Wren had been wearing CIs since he could remember, and even with all his practice, he usually struggled with accents. His friends growing up would wax poetic about how hot they were, but Wren never got it. Without ever knowing what natural sound was like, accents were always a bit…odd.

He didn’t mind this guy’s voice though. He spoke softly and very politely for a man who was raging out just minutes before.

Wren smiled encouragingly as the guy took the coffee, and the guy tried to grin back, but he looked more constipated than anything.

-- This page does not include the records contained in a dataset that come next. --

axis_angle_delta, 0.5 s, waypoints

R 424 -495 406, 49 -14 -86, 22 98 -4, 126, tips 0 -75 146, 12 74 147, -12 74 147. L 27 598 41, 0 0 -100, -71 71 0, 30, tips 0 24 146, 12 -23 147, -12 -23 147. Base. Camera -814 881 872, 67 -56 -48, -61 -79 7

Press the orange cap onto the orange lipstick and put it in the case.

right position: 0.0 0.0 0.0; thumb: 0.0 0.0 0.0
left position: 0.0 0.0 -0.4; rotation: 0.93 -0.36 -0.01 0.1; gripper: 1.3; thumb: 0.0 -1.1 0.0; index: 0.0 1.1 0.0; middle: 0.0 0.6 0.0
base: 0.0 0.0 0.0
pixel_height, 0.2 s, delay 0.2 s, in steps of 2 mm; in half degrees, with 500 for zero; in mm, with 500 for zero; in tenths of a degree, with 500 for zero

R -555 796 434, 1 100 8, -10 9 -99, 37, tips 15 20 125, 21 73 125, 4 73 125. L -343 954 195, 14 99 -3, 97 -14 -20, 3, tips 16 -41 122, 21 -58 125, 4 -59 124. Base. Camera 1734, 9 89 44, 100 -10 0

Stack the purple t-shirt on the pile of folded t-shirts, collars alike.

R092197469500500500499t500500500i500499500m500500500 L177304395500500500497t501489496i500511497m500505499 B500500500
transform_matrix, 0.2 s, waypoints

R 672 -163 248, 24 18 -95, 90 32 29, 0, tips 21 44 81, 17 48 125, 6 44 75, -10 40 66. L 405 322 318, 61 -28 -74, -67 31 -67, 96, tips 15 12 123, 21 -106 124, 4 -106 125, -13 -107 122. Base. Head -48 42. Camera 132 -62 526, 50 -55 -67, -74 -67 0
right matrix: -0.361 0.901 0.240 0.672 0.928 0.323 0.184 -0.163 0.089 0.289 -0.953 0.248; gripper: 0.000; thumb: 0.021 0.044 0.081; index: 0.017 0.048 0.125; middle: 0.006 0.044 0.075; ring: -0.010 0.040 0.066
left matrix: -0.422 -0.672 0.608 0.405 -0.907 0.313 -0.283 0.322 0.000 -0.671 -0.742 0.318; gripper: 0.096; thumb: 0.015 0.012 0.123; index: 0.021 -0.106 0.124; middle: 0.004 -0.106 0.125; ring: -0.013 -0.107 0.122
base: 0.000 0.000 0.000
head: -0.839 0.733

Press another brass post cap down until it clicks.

“Er. I know there are laws here in the US about it, but anywhere close by I can go for a fag?”

Wren blinked in shock, and as it always did, his mind went for low-hanging fruit whenever he was uncomfortable. “I mean, I’m bisexual, but I’m pretty sure it counts. We’ve got a storage closet that would probably fit the both of us.” He dragged his gaze up and down the guy’s large body. “Maybe.”

The guy blinked, then blushed even harder and slapped his hand over his face. If the poor bastard wasn’t careful, he was going to stroke out or something from all the blood rushing toward his head. “That’s not what I—sorry. Fuck. I’m making a right fucking mess of this.”

Wren’s smile softened. “Sorry. I know I’m being kind of a dick because that’s what I do when I get uncomfortable. Though I’m guessing fag means something else wherever you’re from?”

“It…cigarette,” the guy said. Wren only caught part of the sentence, but it was enough.

“Got it. I think I saw that on TV once. My brother got really into some BBC show a few years back about a priest. Anyway…whatever. Sorry for being an asshole.”